[Question] objective_value, evaluate_decision and the parts of the objective.

martinbiel / StochasticPrograms.jl

Julia package for formulating and analyzing stochastic recourse models.

MIT License

75 stars 25 forks source link

[Question] objective_value, evaluate_decision and the parts of the objective. #41

Closed FHell closed 2 years ago

FHell commented 2 years ago

Hi, thank you for your excellent package!

I am a bit confused about the interpretation of the various evaluate_decision and objective_value calls though and the documentation didn't clear things up.

Given a stochastic program like:

x_opt = min_x f(x) + E_s h(x, s)

We need the f(x_opt) variable and the h(x_opt, s) on various s.

We have a scenario that satisfies h(x_opt, s_zero) = 0.

Now the question is, what do the evaluate decision and objective value calls actually do?
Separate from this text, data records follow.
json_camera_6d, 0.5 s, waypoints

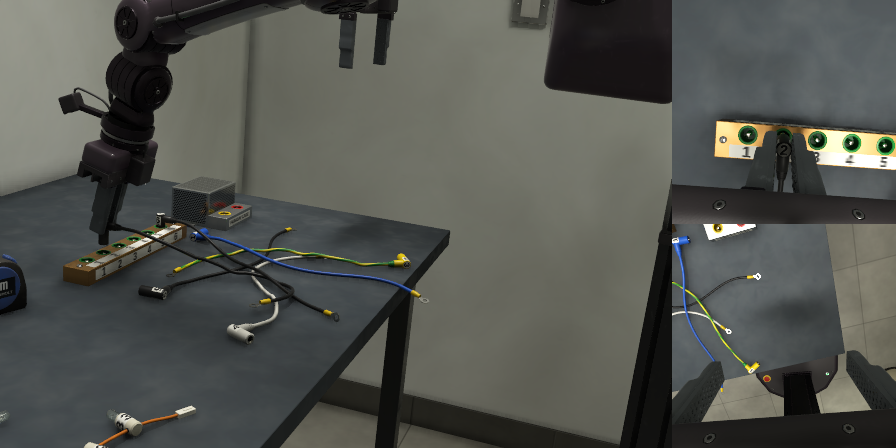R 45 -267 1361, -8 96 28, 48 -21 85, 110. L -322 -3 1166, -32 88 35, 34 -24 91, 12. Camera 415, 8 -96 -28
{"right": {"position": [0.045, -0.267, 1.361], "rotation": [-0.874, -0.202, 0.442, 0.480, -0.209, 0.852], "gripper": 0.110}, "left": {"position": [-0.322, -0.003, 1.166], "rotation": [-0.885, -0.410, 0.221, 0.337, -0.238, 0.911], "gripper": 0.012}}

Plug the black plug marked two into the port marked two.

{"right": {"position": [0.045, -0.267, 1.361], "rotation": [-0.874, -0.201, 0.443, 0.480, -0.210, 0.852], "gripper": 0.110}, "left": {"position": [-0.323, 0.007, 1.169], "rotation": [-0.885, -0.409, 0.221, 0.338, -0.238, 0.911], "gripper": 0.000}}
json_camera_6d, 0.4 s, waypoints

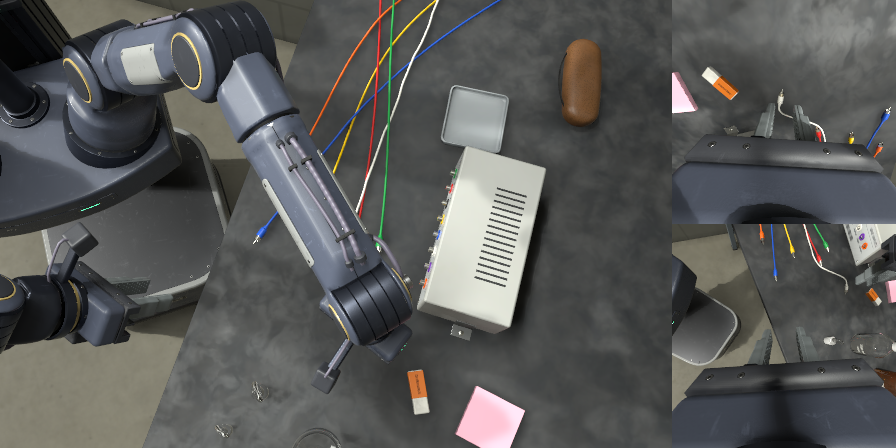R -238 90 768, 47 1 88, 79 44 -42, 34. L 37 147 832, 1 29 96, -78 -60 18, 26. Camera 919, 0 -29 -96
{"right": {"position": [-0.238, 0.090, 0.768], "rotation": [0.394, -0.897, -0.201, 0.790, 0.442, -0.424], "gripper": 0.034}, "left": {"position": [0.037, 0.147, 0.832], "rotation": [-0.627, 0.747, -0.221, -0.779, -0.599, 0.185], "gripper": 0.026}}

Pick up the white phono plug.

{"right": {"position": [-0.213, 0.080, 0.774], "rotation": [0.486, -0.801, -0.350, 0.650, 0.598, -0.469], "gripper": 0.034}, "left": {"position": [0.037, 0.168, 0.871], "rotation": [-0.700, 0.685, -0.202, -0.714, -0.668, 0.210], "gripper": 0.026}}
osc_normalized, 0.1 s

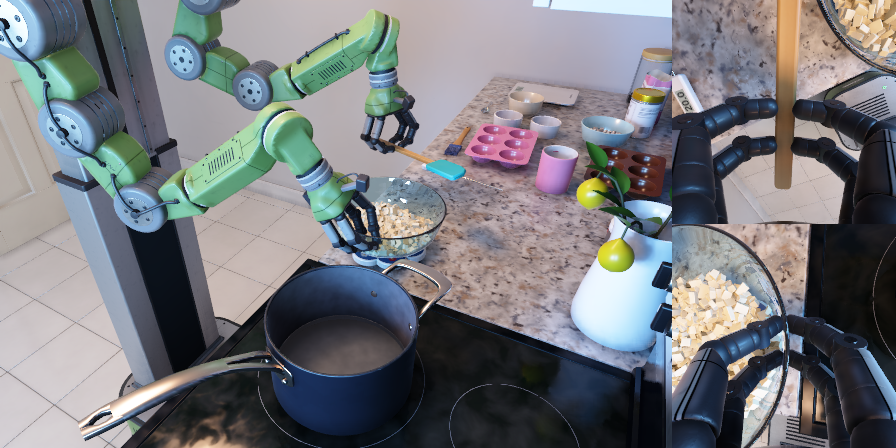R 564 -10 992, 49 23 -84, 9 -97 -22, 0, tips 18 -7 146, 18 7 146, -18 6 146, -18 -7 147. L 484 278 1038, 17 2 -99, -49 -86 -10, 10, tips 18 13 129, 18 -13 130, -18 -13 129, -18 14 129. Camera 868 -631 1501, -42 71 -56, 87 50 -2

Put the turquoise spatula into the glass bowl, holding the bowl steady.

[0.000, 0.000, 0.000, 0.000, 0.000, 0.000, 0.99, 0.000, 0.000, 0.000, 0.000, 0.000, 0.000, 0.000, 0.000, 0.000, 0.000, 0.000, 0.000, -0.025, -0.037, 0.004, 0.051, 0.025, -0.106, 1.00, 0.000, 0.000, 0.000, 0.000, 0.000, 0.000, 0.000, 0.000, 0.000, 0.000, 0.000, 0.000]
We noticed that

mean([objective_value(sp, i) for i in 1:n]) ≈ objective_value(sp)

is true

So objective_value(sp, i) should be f(x) + h(x, s_i)

However, evaluate_decision does not reproduce these objective values at all. E.g.:

evaluate_decision(sp, optimal_decision(sp), scens[i])

is larger, but of the same magnitude as

objective_value(sp, i)

Could you explain what is going on here? Is there a way to get to f(x) and h(x) separately?

martinbiel commented 2 years ago

With your notation,

objective_value(sp, i)

is h(x_opt, i), i.e. you query the contribution of scenario i to the objective after running optimization. I would guess that your experiment with the mean does not hold generally.

Note, also, that you will sometimes get a sign discrepancy if the objective sense in the first and second stage do not match. For example, if the first stage objective is minimized and the second stage objective is maximized. The sign of objective(sp, i) will be flipped when the total objective is calculated.

For a two-stage model, objective_value(sp, i) defaults to objective_value(sp, 2, i). In general, the stage should be supplied as well. I will have to revisit this API since it blocks the otherwise possible call objective_value(sp, 1), which could mean the first-stage contribution, i.e. f(x_opt). I currently do not offer a function for just querying f(x_opt) after optimization.

Finally,

evaluate_decision(sp, x, xi)

calculates f(x) + h(x, xi), i.e. the full result of taking decision x and ending up with scenario xi. Hence, evaluate_decision(sp, x_opt, i) is expected to be larger than objective_value(sp, i) by exactly f(x_opt). (bar the sign change explained above). You could use this to calculate f(x_opt) through

f = evaluate_decision(sp, xopt, 1) - (sign change?)*objective_value(sp, 1)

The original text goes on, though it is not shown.